The Labour Court has provided much-needed clarity on ‘no work no pay cases’ during the country’s coronavirus lockdown, says Bradley Workman-Davies, director at Werksmans Attorneys.
This follows the Johannesburg High Court case of Mhlonipheni v Mezepoli Melrose Arch and Others which found that employees were able to tender their services during Level 5 and Level 4 of the National Lockdown, and accordingly that their salaries were owed by their employers during that period.
This resulted in their unpaid salaries being regarded as debts owed by the employers, and the employers’ self-professed inability to pay these amounts leading them to be placed into business rescue, he said.

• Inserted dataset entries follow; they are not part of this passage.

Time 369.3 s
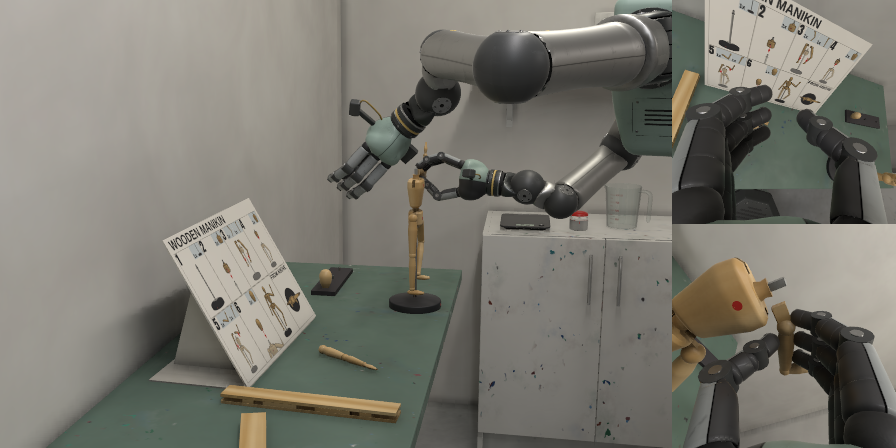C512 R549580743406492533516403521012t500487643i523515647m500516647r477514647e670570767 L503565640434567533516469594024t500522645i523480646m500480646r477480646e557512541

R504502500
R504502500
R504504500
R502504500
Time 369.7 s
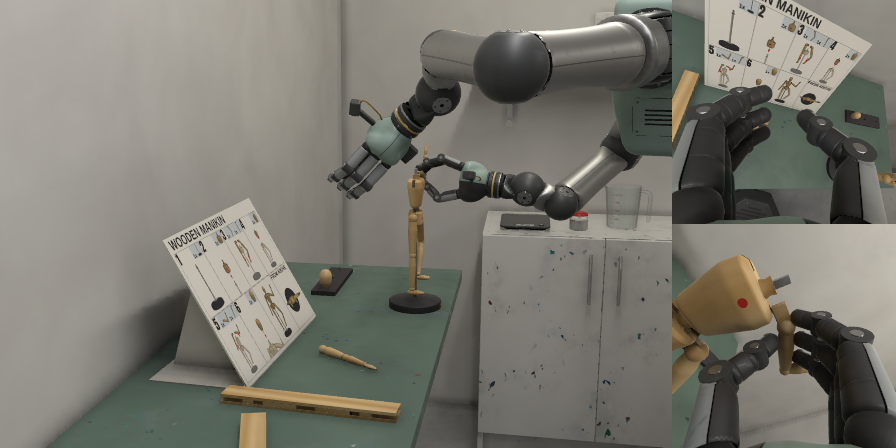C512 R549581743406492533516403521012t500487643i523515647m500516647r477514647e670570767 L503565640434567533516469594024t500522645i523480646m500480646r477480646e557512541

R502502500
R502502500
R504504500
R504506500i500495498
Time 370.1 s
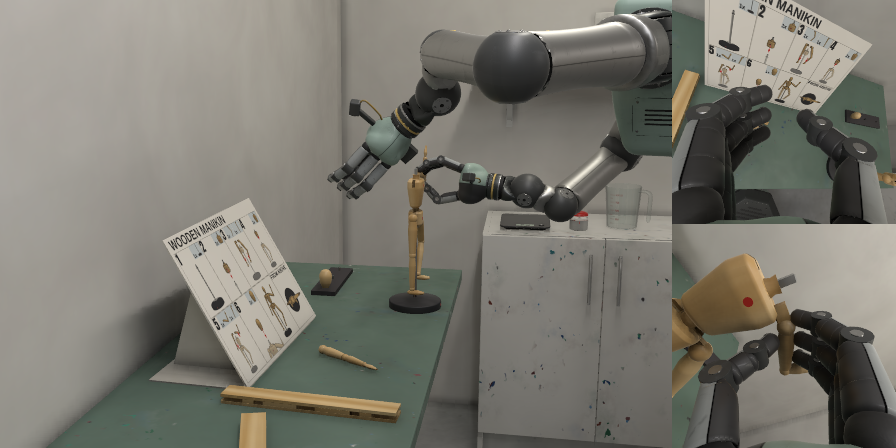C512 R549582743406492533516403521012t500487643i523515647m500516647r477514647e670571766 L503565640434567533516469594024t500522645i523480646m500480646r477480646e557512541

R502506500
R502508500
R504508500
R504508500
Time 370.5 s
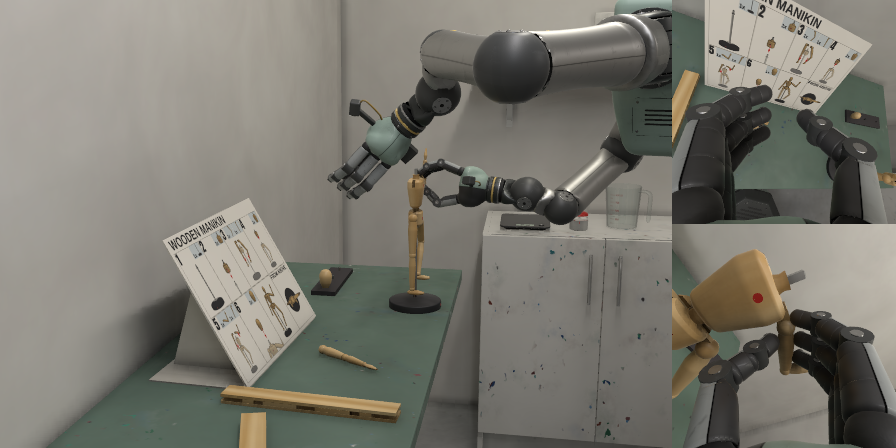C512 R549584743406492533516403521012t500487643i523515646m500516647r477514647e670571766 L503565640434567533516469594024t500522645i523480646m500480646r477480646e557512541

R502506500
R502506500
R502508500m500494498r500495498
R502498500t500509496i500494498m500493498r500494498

Workman-Davies said that the judgement was criticised for its arguably incorrect approach that non-essential employees were legally entitled to tender their services during the Level 5 and Level 4 stages of the lockdown.
A review of this judgement was suggested in order to correct this legal misinterpretation, he said.
Labour Court ruling
Workman-Davies said that the Labour Court has recently announced on the issue in the case of Macsteel Service Centres SA Proprietary Limited v NUMSA.
Although the case dealt with an urgent application brought by Macsteel to try and prevent a strike by NUMSA, the judge correctly dealt with the issue of whether employees could tender their services, and therefore be entitled to payment of salary, during these restricted periods of economic activity during Level 5 and Level 4 stages of the lockdown, Workman-Davies said.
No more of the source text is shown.